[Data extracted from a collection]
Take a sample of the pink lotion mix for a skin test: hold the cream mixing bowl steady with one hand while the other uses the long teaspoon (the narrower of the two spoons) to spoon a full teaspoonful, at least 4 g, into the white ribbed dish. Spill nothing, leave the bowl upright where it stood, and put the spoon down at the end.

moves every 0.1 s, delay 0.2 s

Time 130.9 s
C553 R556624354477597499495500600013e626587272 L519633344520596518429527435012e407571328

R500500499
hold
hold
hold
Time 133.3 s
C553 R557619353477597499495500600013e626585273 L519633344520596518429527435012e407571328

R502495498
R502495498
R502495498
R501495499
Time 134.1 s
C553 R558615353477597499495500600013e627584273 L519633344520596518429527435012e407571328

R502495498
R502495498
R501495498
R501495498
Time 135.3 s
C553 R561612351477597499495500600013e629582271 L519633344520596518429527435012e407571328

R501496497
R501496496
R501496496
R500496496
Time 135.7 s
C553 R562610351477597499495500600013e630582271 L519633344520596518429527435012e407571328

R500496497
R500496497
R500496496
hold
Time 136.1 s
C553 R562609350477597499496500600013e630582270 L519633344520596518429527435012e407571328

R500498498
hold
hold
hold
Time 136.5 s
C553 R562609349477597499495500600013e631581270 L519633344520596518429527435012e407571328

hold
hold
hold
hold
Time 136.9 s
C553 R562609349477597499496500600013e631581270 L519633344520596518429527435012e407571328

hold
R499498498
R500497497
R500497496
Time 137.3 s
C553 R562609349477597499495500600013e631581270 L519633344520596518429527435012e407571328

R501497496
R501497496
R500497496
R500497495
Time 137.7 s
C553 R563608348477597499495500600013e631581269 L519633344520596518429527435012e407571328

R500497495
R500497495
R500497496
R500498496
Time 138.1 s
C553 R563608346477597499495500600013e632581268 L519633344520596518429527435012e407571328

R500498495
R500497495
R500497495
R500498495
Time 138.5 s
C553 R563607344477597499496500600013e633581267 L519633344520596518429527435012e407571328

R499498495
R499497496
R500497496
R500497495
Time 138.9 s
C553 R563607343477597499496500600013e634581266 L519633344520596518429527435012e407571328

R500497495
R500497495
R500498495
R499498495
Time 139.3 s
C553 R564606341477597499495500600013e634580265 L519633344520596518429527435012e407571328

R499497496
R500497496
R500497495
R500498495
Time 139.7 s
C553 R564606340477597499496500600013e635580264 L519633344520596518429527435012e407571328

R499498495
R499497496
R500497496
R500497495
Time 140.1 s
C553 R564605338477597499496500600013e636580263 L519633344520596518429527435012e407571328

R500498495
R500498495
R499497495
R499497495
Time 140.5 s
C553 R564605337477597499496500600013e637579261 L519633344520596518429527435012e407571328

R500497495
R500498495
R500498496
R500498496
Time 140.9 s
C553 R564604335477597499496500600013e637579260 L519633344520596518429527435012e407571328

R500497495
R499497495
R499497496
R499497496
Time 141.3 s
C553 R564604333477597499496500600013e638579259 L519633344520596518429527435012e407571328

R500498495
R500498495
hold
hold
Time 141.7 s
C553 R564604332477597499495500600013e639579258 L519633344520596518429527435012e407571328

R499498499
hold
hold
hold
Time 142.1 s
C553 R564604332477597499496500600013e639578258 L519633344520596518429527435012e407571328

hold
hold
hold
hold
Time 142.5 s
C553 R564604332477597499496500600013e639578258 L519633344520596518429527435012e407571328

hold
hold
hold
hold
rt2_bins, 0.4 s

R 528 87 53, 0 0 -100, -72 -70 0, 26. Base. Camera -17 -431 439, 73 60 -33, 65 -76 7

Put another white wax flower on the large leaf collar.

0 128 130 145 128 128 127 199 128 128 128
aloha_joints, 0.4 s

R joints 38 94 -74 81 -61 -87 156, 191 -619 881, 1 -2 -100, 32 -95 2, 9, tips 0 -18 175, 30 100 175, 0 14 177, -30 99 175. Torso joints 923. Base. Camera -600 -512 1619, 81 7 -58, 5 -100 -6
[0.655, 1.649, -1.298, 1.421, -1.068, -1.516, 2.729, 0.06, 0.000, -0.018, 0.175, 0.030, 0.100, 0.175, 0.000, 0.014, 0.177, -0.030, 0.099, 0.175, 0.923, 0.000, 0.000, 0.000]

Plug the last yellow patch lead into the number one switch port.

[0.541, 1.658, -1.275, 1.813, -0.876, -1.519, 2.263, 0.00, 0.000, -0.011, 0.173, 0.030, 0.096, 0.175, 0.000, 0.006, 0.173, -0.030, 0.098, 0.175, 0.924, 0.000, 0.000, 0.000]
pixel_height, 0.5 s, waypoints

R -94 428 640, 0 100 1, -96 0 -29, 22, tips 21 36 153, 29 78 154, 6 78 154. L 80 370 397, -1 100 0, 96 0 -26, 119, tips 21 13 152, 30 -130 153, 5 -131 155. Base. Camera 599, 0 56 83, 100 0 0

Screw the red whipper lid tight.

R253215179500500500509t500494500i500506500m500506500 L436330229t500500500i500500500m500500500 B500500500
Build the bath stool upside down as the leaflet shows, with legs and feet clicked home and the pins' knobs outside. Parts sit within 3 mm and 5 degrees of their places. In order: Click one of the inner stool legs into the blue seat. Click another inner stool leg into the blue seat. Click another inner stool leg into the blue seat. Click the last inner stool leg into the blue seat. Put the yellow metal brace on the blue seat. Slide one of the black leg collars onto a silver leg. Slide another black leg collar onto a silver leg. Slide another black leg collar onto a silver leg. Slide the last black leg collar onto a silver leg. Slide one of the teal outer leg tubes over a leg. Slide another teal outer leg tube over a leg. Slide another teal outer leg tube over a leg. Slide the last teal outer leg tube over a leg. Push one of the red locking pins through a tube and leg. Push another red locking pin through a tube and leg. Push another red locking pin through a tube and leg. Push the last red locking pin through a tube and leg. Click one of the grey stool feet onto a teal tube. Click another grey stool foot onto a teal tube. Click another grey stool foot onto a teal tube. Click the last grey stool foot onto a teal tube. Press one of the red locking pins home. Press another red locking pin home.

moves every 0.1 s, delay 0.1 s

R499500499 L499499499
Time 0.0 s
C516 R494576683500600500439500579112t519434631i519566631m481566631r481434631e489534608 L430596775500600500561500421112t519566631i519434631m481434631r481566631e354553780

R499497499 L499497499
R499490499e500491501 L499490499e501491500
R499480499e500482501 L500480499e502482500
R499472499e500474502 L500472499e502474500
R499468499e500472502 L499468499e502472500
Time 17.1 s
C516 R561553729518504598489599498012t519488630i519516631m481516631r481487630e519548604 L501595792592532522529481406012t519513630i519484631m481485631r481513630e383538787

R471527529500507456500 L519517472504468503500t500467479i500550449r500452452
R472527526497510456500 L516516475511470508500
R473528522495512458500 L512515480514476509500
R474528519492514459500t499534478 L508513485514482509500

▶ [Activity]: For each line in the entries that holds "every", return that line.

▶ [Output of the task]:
moves every 0.1 s, delay 0.2 s
moves every 0.1 s, delay 0.1 s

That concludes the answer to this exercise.